Also in many cases the production equipment will be jigs or assembly lines needed to assemble an airplane or whatever which are specific to particular products but do not produce other production equipment. You could try excluding those so you end up with a sort of nucleus which is not itself capable of being an economy, but which could produce one given enough time and resources and good plans to follow (which is where open source would really help).
Also, when I say end products, almost all parts of the printer are also probably end products that the printer can make even if you did not deliberately include the "can reproduce self" criteria, as they will tend to be highly economically important, and almost all end products are also production equipment in way - the operators could wear the clothing they produce for instance. There may be some end products that are luxuries like wine or something that are only used very slightly if at all in the production process I guess.
You could further whittle down like this the amount of equipment and training needed to make a new model of printer you could call the Optimized Bang For Capital Expenditure Buck Printer. You could also try to reduce or eliminate dependency on remote mines or people that may not be there in the future, or whatever you want to.
Or even further whittle it down until you get the Printer That Costs Less Than $70k And Also Gives The Best Bang For Those Dollars Printer. The best bang in your view anyway. Or you could try to make the printer that had the least elements in the chart that could produce all the same products in isolation from the rest of the world, while allowing for price increases. There are lots of interesting things you could do with it.
At this point we could put fab labs, and the reprap and other new types of equipment or methods, in perspective easily. We can look at the SPACP or the PTCLT7AAGTBBFTDP or whatever your desired printer is, and see what peices of equipment the new kid on the block can replace most or all of the functionality of, and what, if you subbed in the new equipment for the old, the effect on the cost(s) of the products produced will be.
Often, when you are talking about say a RepRap, you want to know what vitamins it requires, and what sort of objects it can produce, what sort of effect it might have on the world. This approach of looking at a giant chart - an ecology of production equipment represented on paper - makes it easier to see the answer to those questions and put the capabilities of the RepRap model in perspective with the rest of the world, and the current production methods and equipment our economies already tend to use.
And also what it can make that the SPACP cannot, but let's face it, what humanity really needs is not so much different stuff or new types of stuff, but the capacity to make the stuff we can already make much cheaper, and secondly to actually use that capacity effectively for the right things, rather than what happens when it is in the hands of the bankster type people.
Then you could consider the importance of different types of theoretical new types of printer based on how they could change your main printer, like the CEP. The capabilities could be thought of in terms different resolutions and with different accuracy (and it's really accuracy that we ultimately want, not precision) and materials, and printing speed.
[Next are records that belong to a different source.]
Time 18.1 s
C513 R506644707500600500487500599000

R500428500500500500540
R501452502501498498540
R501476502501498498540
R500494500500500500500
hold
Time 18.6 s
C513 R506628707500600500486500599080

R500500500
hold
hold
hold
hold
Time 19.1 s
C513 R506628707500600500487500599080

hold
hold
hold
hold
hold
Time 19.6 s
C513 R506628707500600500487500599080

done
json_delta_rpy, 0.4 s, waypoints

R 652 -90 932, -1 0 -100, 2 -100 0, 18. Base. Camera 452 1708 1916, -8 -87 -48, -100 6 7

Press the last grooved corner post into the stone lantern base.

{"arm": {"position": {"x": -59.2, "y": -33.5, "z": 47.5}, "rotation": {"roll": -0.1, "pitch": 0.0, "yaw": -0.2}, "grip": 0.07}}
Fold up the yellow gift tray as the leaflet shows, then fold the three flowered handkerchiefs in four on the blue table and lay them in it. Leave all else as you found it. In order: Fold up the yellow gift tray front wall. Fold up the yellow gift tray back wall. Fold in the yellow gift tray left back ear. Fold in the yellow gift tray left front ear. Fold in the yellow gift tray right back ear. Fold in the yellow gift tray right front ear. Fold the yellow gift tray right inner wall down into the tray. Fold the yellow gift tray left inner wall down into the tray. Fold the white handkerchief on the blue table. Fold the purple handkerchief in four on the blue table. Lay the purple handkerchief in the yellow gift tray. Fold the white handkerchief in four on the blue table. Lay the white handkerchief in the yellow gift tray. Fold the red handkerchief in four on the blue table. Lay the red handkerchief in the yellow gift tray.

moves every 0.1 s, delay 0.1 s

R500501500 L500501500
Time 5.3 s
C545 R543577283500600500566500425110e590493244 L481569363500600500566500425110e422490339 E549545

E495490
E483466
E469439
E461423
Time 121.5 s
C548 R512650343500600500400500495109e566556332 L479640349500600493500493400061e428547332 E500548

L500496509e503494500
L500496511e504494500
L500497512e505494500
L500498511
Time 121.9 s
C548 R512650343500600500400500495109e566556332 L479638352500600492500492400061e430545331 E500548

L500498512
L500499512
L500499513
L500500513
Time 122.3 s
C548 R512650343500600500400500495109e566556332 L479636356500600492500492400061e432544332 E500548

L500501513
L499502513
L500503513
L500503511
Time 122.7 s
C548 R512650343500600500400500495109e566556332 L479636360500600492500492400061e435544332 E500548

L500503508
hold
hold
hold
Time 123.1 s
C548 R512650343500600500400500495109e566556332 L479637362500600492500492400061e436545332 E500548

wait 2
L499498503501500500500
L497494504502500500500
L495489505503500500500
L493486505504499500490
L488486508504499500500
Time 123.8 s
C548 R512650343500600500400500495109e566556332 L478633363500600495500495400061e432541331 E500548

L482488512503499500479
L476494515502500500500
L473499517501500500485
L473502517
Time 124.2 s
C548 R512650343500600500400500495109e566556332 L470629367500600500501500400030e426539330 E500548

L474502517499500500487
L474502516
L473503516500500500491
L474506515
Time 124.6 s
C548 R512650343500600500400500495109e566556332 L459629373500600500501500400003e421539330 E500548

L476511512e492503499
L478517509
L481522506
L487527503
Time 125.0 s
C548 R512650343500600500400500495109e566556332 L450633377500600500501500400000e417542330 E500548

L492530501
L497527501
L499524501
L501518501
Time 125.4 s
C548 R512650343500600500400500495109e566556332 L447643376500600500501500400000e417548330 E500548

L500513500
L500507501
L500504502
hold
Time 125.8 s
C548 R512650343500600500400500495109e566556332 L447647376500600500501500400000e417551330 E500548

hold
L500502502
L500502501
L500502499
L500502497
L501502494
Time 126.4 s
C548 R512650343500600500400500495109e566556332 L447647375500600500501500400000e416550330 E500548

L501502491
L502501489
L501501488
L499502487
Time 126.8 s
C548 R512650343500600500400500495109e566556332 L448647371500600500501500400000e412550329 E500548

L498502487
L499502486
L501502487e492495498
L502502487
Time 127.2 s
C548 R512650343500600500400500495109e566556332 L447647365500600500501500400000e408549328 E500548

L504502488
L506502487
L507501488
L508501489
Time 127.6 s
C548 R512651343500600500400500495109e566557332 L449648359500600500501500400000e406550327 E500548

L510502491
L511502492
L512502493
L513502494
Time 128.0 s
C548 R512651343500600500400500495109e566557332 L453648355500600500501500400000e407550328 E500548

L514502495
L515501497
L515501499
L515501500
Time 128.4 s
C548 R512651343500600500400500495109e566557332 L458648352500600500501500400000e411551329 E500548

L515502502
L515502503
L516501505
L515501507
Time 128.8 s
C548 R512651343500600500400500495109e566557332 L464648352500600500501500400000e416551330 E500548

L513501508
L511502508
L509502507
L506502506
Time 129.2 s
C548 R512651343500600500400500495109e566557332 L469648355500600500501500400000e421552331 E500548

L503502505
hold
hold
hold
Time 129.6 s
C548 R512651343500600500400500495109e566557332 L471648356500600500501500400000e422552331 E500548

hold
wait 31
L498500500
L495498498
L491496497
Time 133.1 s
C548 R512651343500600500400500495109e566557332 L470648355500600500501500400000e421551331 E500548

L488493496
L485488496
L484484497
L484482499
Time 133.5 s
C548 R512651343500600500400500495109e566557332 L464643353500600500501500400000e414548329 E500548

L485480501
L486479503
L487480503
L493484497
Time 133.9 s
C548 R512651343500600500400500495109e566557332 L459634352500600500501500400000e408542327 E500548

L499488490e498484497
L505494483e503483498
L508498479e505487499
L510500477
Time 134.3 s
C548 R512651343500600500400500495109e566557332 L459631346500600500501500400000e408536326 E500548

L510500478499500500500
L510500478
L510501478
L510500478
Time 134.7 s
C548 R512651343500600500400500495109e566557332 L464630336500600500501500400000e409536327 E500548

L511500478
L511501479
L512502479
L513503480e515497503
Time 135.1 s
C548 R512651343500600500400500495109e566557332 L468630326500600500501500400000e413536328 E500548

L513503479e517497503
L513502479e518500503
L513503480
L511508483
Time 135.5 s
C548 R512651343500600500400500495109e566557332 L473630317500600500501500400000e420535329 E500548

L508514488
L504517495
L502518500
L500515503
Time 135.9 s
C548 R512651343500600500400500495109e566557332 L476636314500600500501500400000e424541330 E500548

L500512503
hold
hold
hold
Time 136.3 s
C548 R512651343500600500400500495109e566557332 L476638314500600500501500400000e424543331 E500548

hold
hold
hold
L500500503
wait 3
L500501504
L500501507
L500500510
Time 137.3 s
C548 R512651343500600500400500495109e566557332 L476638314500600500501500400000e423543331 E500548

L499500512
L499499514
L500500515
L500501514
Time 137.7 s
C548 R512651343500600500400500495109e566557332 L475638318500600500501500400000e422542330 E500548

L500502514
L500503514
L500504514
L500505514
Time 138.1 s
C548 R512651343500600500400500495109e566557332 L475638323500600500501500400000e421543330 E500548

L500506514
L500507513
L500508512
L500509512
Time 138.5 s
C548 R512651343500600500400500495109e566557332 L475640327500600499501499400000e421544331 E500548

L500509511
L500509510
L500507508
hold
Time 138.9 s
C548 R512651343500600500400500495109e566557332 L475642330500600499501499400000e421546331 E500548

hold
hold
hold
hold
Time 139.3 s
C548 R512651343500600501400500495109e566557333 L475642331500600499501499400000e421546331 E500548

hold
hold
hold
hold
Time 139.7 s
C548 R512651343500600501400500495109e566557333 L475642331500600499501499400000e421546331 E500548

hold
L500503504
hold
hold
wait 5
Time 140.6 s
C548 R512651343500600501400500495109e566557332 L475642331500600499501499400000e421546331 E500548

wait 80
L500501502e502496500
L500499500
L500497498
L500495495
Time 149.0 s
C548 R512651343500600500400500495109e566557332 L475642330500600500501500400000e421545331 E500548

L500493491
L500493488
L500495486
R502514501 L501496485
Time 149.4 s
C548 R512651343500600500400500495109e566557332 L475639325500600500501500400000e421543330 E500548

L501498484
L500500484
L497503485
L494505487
There is the printer that can print in only one material to 2 micron accuracy or so with several micron voxels, like a direct metal laser sintering machine, and we already have those but they cost too much right now. There is the printer that can print something with a small range of materials in any desired voxel. There is the printer which can put whatever material you would like in any voxel (volume pixel). Then there is the molecular assembler, which is like a super high resolution of the latter because it can make something with atoms placed wherever you want. And you could go even further to subatomic particles I guess.
There would be many variations in between and probably a lot of practical printers, certainly the early ones, will be somewhere in between. Suppose a 2 micron voxel 1 micron accurate 3 material printer could also control some of the metallurgical properties of the metal it was depositing for example, like temper some areas of a high carbon steel part. That is having limited control at an atomic level but with similar or likely lower resolution. Or it could control the properties which the boundary between different material voxels had - a strong bond or a very weak bond, which essentially the ability to exert limited control at a low level.
In practice, at first, there will likely be many different limits on the printing capabilities besides voxel size and material types - you may not be able to get as high a precision for where exactly the boundary between 2 different materials on the workpiece is as the precision for where the boundary between a single material and the air (or surrounding vacuum or powder bed) is. It may be possible to define the boundaries of your object to within say 3 microns, but the radius of curvature may be more limited - due to the inertia of the galvanometer mirrors for example. Or the rate at which the intensity of the laser can be modulated may produce limitations of it's own for another example.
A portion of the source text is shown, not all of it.